The true cost of a data breach – expect damage to last years

The true cost of a data breach - expect damage to last years
Data breaches continue to have financial impacts for years after discovery, but there are several steps firms can take to reduce their expenses.

Over the last couple of years, data security has catapulted up the agenda for many businesses, with this now seen as a key business risk and one that needs attention from the most senior executives and not just the IT department.

One of the key reasons for this is a growing awareness of just how severe the repercussions can be if a firm does fall victim to a data breach, in terms of direct financial penalties, reputational damage and lost business.

Financial impacts can be hard to measure accurately, but one annual study has released its latest report this month, and it warns that however you measure it, costs are going up. In fact, according to IBM’s 2019 Cost of a Data Breach study, it has climbed by 12 per cent over the last five years, with the average breach now costing $3.92 million (£3.22 million), and expenses will continue to be felt for many years after an attack.

Expect multi-year financial impacts

This year was the first time IBM’s study has examined the longtail financial impact of a data breach, and it revealed recovery is a long process.

While two-thirds of the financial impacts (67 per cent) were felt in the first 12 months after a breach is discovered, a further 22 per cent of costs accrue in the year following this, while 11 per cent of the total expenses come more than two years after the incident. Longer-lasting financial challenges were particularly common for firms in more highly regulated industries, such as finance, healthcare and energy.

Small and medium-sized businesses are particularly at risk. The study found firms with fewer than 500 employees saw average losses of more than $2.5 million, which IBM said could be”potentially crippling” for these firms, which typically generate less than $50 million in annual revenue.

Wendi Whitmore, global lead for IBM’s X-Force Incident Response and Intelligence Services, said: “With organisations facing the loss or theft of over 11.7 billion records in the past three years alone, companies need to be aware of the full financial impact that a data breach can have on their bottom line – and focus on how they can reduce these costs.”

Malicious actors a growing threat

The study found that the root cause of breaches is split almost equally between malicious and accidental incidents. Incidents caused by human error or system glitches account for 49 per cent of all cases, compared with 51 per cent caused by malicious actors.

However, while these can be hugely costly, setting businesses back $3.5 million and $3.24 million respectively, it is malicious actions that are potentially the more serious problem.

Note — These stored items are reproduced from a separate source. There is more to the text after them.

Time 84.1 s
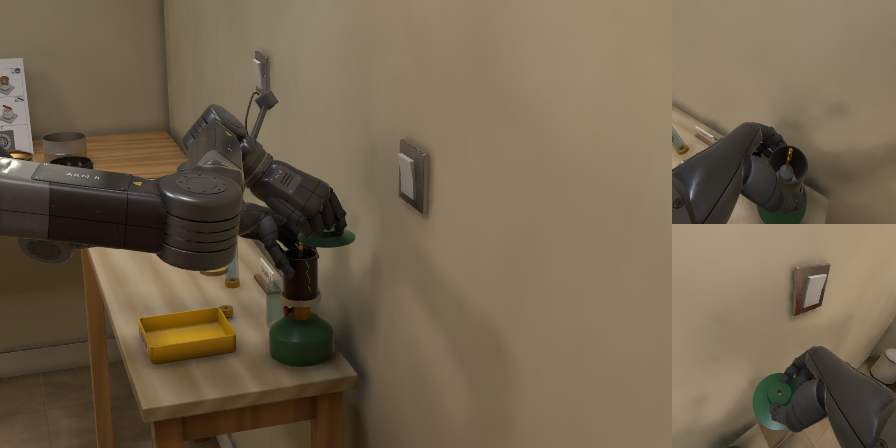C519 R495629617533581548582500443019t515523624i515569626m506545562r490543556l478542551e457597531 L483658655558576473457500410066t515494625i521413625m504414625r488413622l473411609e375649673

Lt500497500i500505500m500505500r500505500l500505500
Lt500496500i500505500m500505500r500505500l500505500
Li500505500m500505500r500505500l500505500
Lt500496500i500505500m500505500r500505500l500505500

IBM noted such incidents have increased by 21 per cent over the past six years, from 41 per cent of all incidents to 51 per cent, and are often more costly than accidental breaches, with average expenses reached $4.45 million. 

Misconfigured cloud servers are said to be a particularly large threat, with this contributing to the loss of 990 million records in 2018, or 43 per cent of all compromised data records.

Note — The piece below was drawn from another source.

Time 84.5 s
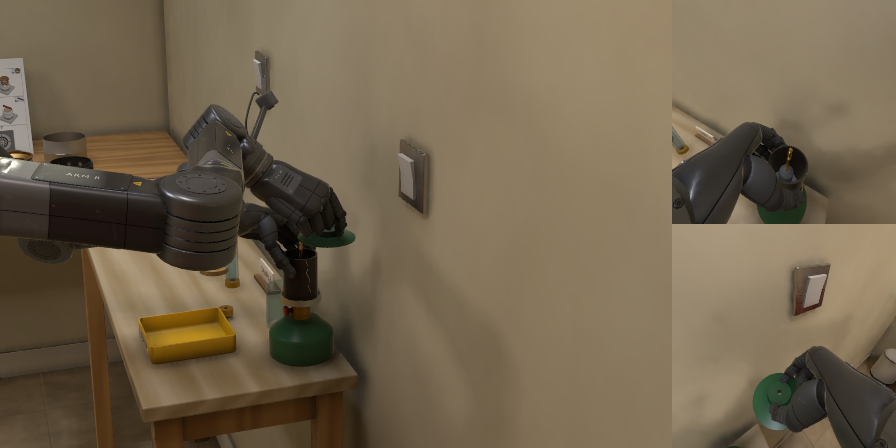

How can firms minimise their costs?

Despite these threats, IBM noted there are several things businesses can do to reduce the cost of a data breach, even if such incidents cannot be prevented altogether.

The most important factor that reduces these expenses is the speed and efficiency at which a company is able to respond, IBM stated. It found the average lifecycle of a breach in 2018 stood at 279 days, with firms taking 206 days to detect an incident and a further 73 days to fully contain it.

However, companies that were able to reduce the time taken for detection and containment to under 200 days spent significantly less on the total cost of a breach.

“Having an incident response team in place and extensive testing of incident response plans were two of the top three greatest cost saving factors examined in the study,” the report continued. “Companies that had both of these measures in place had $1.23 million less total costs for a data breach on average than those that had neither measure in place ($3.51 million vs. $4.74 million).”

Other factors businesses should consider include deploying security automation technologies, which can cut the cost of a breach in half, while using strong encryption reduces expenses by $360,000.

Enterprises also need to be particularly wary when dealing with third parties, such as partners and suppliers, as breaches that originate here cost companies $370,000 more than average. IBM said this emphasises the need for firms to closely vet the security of the companies they do business with, align security standards, and actively monitor third-party access.